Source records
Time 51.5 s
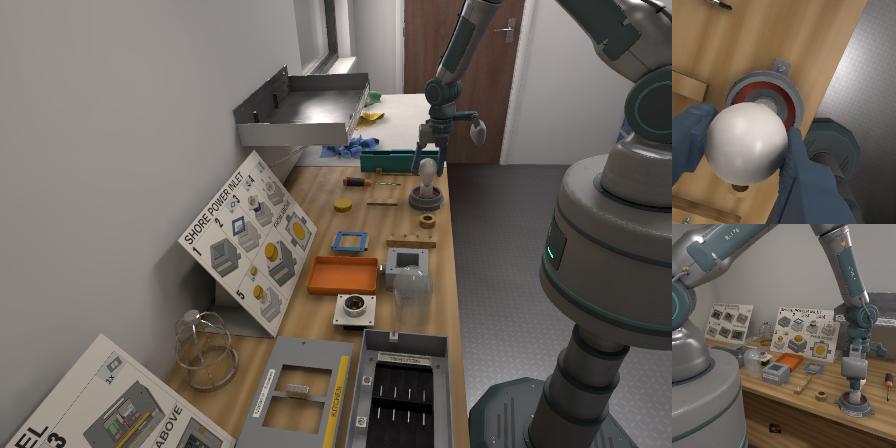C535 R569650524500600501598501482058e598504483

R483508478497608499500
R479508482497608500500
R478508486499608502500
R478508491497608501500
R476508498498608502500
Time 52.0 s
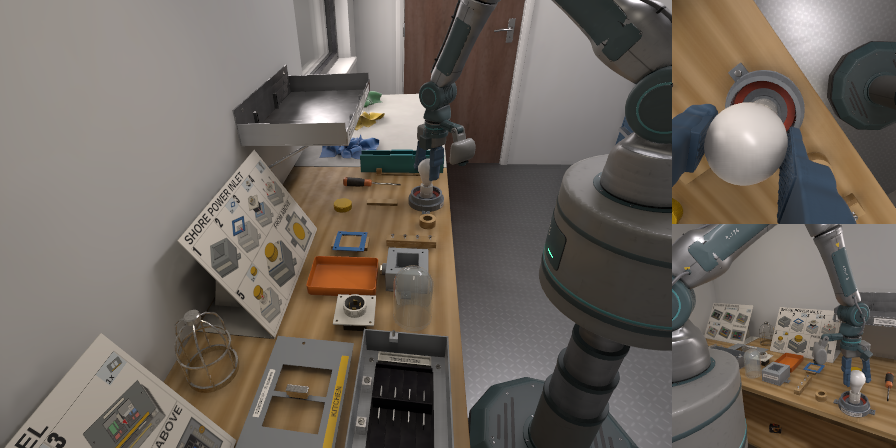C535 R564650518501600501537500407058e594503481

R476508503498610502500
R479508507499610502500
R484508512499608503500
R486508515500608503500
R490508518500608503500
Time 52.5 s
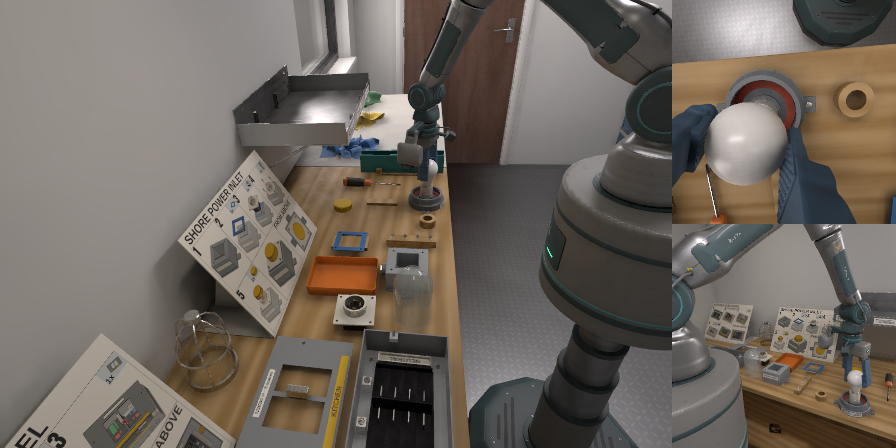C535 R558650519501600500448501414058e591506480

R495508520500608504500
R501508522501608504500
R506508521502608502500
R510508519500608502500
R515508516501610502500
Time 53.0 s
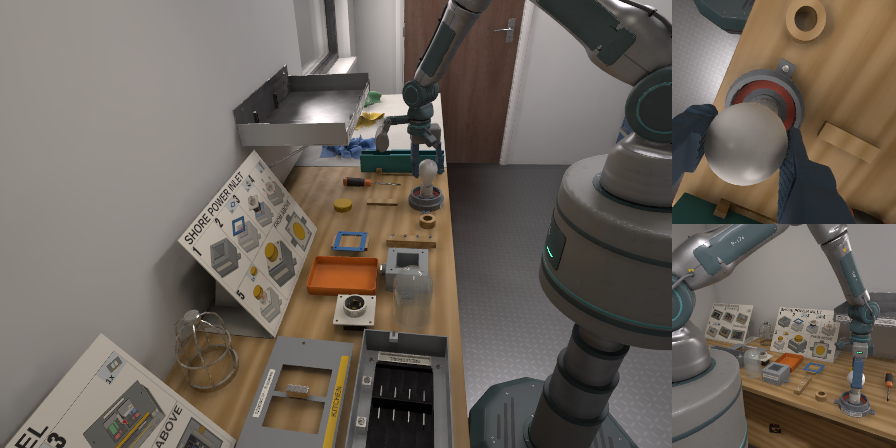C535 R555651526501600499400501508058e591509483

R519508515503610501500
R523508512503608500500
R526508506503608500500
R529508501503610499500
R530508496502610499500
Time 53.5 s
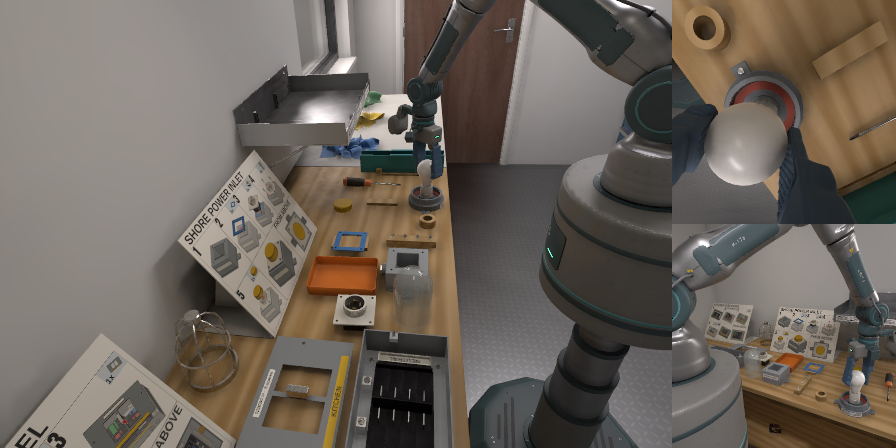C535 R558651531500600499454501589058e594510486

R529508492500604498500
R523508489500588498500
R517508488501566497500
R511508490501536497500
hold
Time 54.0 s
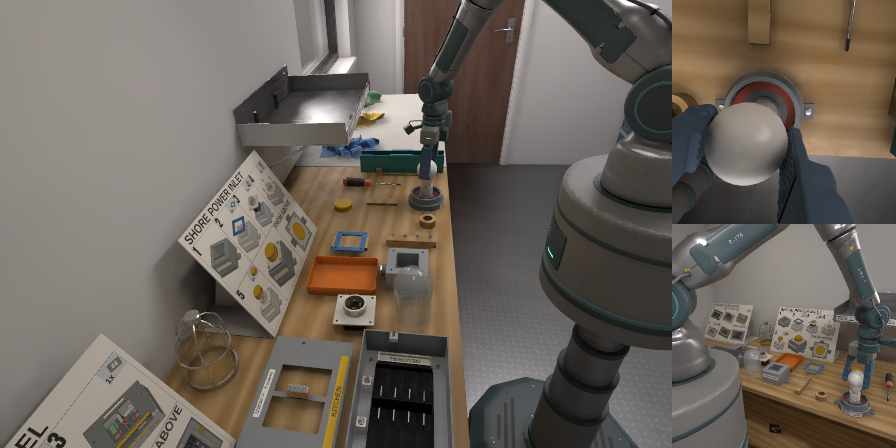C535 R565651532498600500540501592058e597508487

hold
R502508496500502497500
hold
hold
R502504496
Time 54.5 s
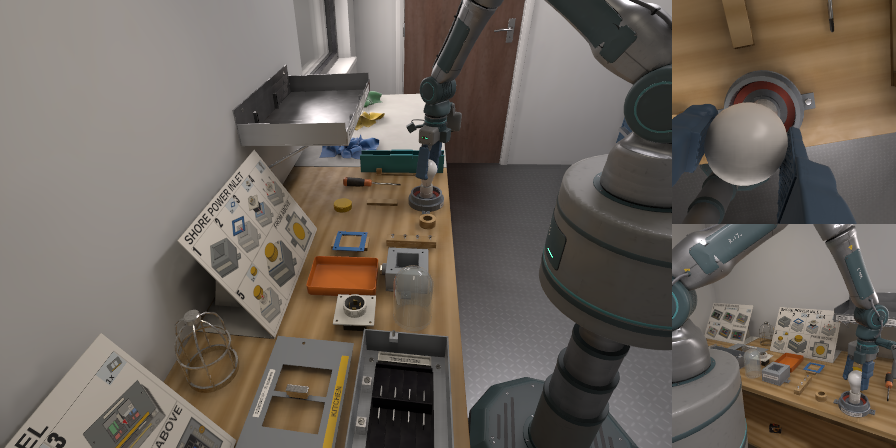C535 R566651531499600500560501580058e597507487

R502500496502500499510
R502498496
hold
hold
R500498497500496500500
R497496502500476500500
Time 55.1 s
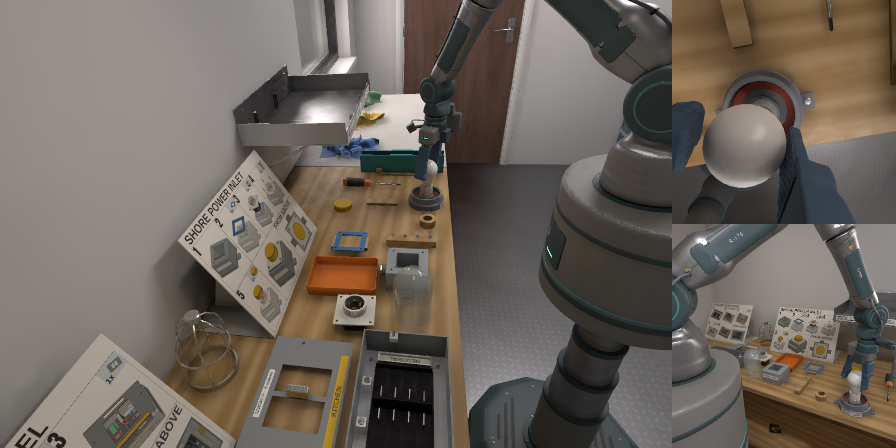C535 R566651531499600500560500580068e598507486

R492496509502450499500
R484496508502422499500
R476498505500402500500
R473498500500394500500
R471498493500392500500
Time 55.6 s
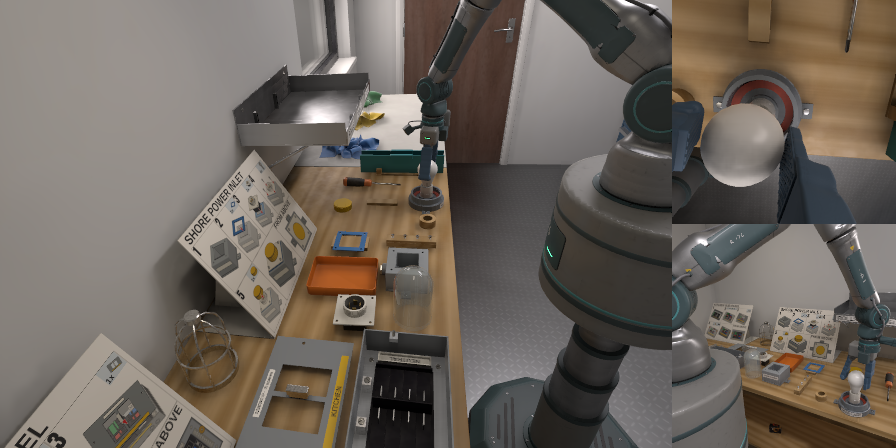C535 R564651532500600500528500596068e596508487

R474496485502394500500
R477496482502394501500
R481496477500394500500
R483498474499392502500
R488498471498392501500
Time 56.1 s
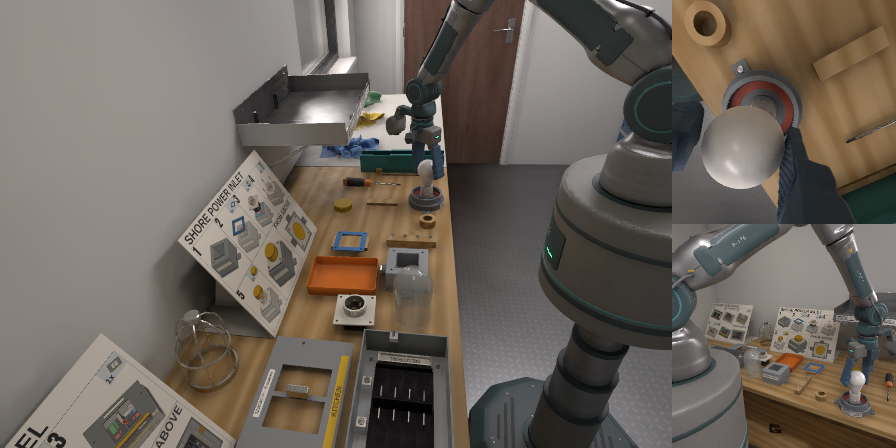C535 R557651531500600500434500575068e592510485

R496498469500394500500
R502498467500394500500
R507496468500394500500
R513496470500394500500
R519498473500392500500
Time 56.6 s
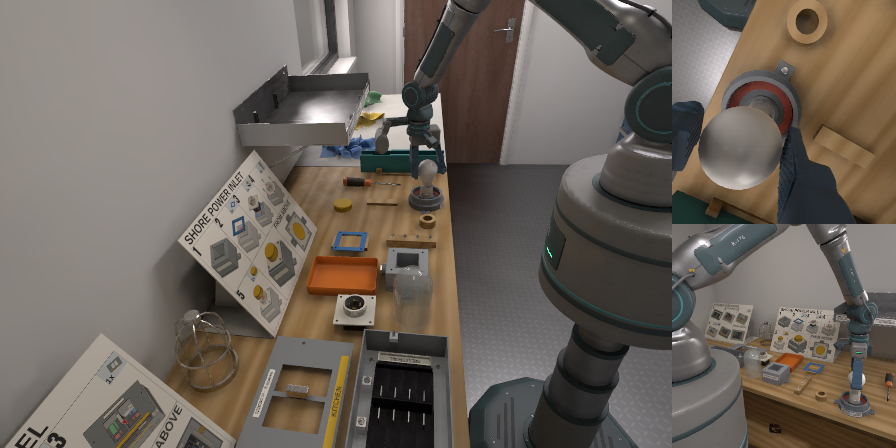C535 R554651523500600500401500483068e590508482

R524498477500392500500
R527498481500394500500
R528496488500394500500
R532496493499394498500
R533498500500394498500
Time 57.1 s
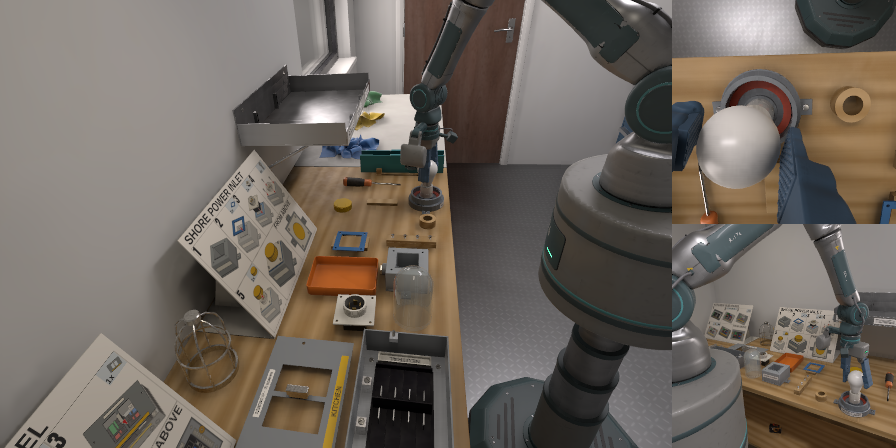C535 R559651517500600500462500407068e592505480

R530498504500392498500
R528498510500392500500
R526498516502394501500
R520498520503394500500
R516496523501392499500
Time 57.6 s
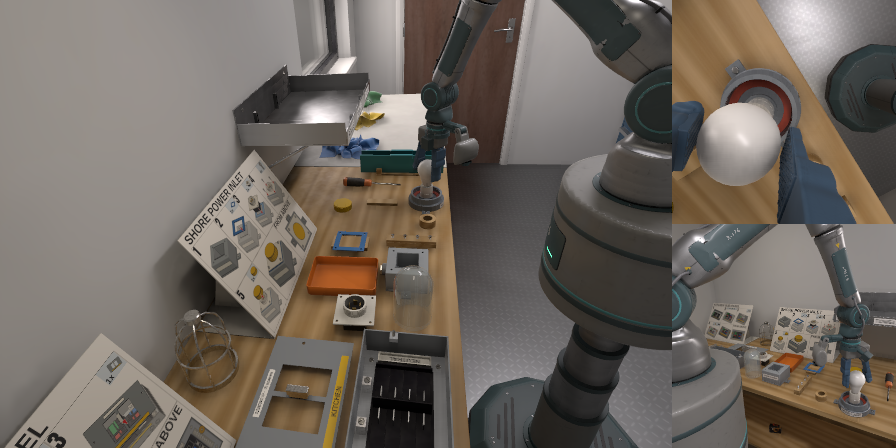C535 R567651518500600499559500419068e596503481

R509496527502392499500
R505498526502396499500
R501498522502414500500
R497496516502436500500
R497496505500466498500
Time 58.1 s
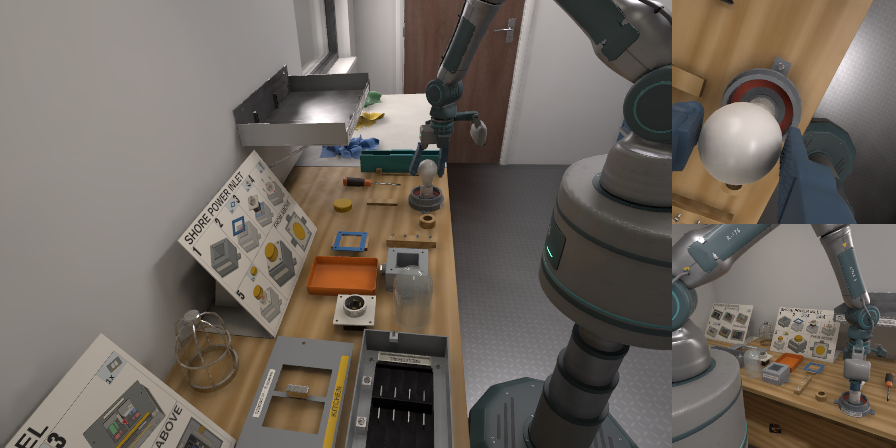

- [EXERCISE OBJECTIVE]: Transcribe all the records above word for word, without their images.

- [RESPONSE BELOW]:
Time 51.5 s
C535 R569650524500600501598501482058e598504483

R483508478497608499500
R479508482497608500500
R478508486499608502500
R478508491497608501500
R476508498498608502500
Time 52.0 s
C535 R564650518501600501537500407058e594503481

R476508503498610502500
R479508507499610502500
R484508512499608503500
R486508515500608503500
R490508518500608503500
Time 52.5 s
C535 R558650519501600500448501414058e591506480

R495508520500608504500
R501508522501608504500
R506508521502608502500
R510508519500608502500
R515508516501610502500
Time 53.0 s
C535 R555651526501600499400501508058e591509483

R519508515503610501500
R523508512503608500500
R526508506503608500500
R529508501503610499500
R530508496502610499500
Time 53.5 s
C535 R558651531500600499454501589058e594510486

R529508492500604498500
R523508489500588498500
R517508488501566497500
R511508490501536497500
hold
Time 54.0 s
C535 R565651532498600500540501592058e597508487

hold
R502508496500502497500
hold
hold
R502504496
Time 54.5 s
C535 R566651531499600500560501580058e597507487

R502500496502500499510
R502498496
hold
hold
R500498497500496500500
R497496502500476500500
Time 55.1 s
C535 R566651531499600500560500580068e598507486

R492496509502450499500
R484496508502422499500
R476498505500402500500
R473498500500394500500
R471498493500392500500
Time 55.6 s
C535 R564651532500600500528500596068e596508487

R474496485502394500500
R477496482502394501500
R481496477500394500500
R483498474499392502500
R488498471498392501500
Time 56.1 s
C535 R557651531500600500434500575068e592510485

R496498469500394500500
R502498467500394500500
R507496468500394500500
R513496470500394500500
R519498473500392500500
Time 56.6 s
C535 R554651523500600500401500483068e590508482

R524498477500392500500
R527498481500394500500
R528496488500394500500
R532496493499394498500
R533498500500394498500
Time 57.1 s
C535 R559651517500600500462500407068e592505480

R530498504500392498500
R528498510500392500500
R526498516502394501500
R520498520503394500500
R516496523501392499500
Time 57.6 s
C535 R567651518500600499559500419068e596503481

R509496527502392499500
R505498526502396499500
R501498522502414500500
R497496516502436500500
R497496505500466498500
Time 58.1 s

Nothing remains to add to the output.